Ce Corps d’Armée couvre le Secteur Fortifié du Jura, l’extrémité sud du Groupe d’Armées n°2. Il dispose de deux divisions d’infanterie mais également d’unités placées directement sous son commandement :

-611ème régiment de pionniers

Le Hotchkiss H-39

Le Hotchkiss H-39

-11ème Groupement de Reconnaissance de Corps d’Armée (11ème GRCA) équipé de chars légers Hotchkiss H-39 (en attendant la disponibilité des FCM-42) et d’automitrailleuses de découverte en attendant la disponibilité d’automitrailleuses puissantes.

-114ème Régiment d’Artillerie Lourde Hippomobile (114ème RALH) équipé de deux groupes de 105mm avec des 105L Schneider modèle 1936 et des groupes de 155mm avec des 155L modèle 1917.

-Des unités du génie, des transmissions, de soutien

-L’armée de l’air détache pour emploi auprès du 11ème CA du Groupe Aérien d’Observation n°511 équipé de Bloch MB-175, de Dewoitine D-720 et d’ANF-Les Mureaux ANF-123.

-La 54ème Division d’Infanterie est une division de mobilisation, de série B qui dispose de trois
régiments d’infanterie de ligne (302ème, 317ème et 330ème RI), de deux régiments d’artillerie (44ème RAD et 244ème RALD), la 654ème Batterie Divisionnaire Antichar, le 654ème Bataillon de défense antiaérienne, un bataillon du génie et diverses unités de soutien.

Elle bénéficie du soutien du 44ème Groupement de Reconnaissance de Division d’Infanterie (44ème GRDI) qui dispose de chars légers Hotchkiss H-39 et d’automitrailleuses de découverte en attendant la disponibilité d’automitrailleuses puissantes.

-La 57ème Division d’Infanterie est une division de série B qui dispose de deux régiments d’infanterie de ligne (235ème et 261ème RI), d’un régiment d’infanterie alpine (96ème RIA); de deux régiments d’artillerie (47ème RAD et 247ème RALD), de la 657ème Batterie Divisionnaire Antichar, du 657ème Bataillon de défense antiaérienne, du 89ème bataillon du génie et de diverses unités de soutien.
Elle bénéficie également du soutien du 62ème Groupement de Reconnaissance de Division d’Infanterie (62ème GRDI) équipé de chars légers Hotchkiss H-39 et d’automitrailleuses de découverte en attendant la disponibilité d’automitrailleuses puissantes.

-27ème Corps d’Armée

A la différence de tous les corps d’armée que nous venons de voir, le 27ème CA est placé en réserve stratégique pour une possible intervention en Suisse à la demande du gouvernement helvétique en cas d’agression allemande.

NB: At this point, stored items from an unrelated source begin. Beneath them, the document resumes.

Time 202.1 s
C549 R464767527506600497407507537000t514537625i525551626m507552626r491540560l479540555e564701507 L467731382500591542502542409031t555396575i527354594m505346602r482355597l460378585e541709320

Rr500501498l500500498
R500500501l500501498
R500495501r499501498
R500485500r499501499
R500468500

Ce corps d’armée dispose de deux divisions, une division d’infanterie de série A et une division d’infanterie alpine de mobilisation. Il dispose également d’unités qui lui sont rattachés :

-627ème régiment de pionniers

-27ème Groupement de Reconnaissance de Corps d’Armée (27ème GRCA) équipé de chars légers Hotchkiss H-39 et d’automitrailleuses de découverte en attendant la disponibilité d’automitrailleuses puissantes.

-116ème Régiment d’Artillerie Lourde Hippomobile (116ème RALH) qui dispose de deux groupes de 105L modèle 1936S et deux groupes de 155L modèle 1917S.

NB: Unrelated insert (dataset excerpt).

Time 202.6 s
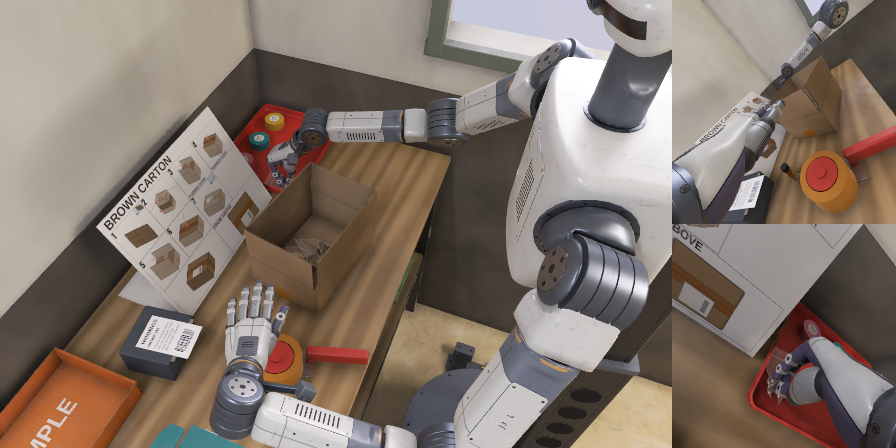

-Des unités du génie, des transmissions, de soutien

-L’armée de l’air détache pour emploi auprès du 27ème CA du Groupe Aérien d’Observation n°527 équipé de Bloch MB-175, de Dewoitine D-720 et d’ANF-Les Mureaux ANF-123.

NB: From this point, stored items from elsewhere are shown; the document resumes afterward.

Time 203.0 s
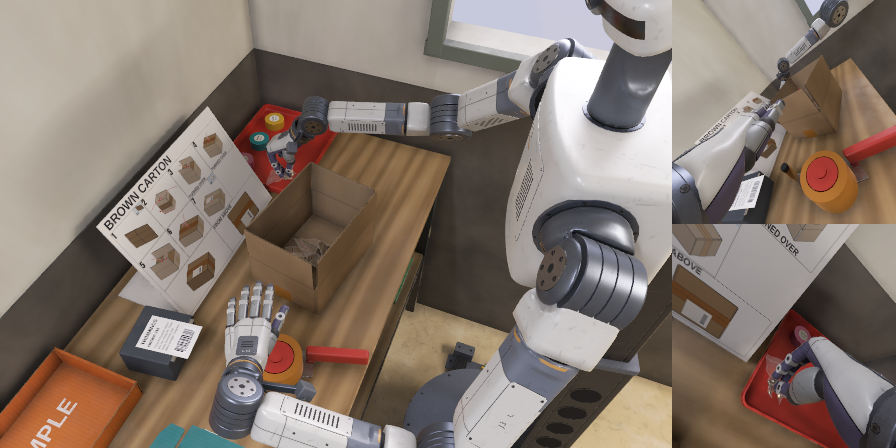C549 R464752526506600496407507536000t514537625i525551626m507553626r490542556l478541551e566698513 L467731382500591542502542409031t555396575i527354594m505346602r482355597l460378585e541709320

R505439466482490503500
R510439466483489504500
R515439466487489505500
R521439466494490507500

-La 7ème Division d’Infanterie est une unité de série A qui dispose de trois régiments d’infanterie de ligne (93ème, 102ème et 130ème RI), de deux régiments d’artillerie (31ème RAD et 231ème RALD), de la 607ème Batterie Divisionnaire Antichar, du 607ème Bataillon de défense antiaérienne, du 90ème bataillon du génie et de diverses unités de soutien.

Elle bénéficie également du soutien du 40ème Groupement de Reconnaissance de Division d’Infanterie (40ème GRDI) qui dispose de chars légers Hotchkiss H-39 et d’automitrailleuses de découverte en attendant la disponibilité d’automitrailleuses puissantes AM modèle 1940P.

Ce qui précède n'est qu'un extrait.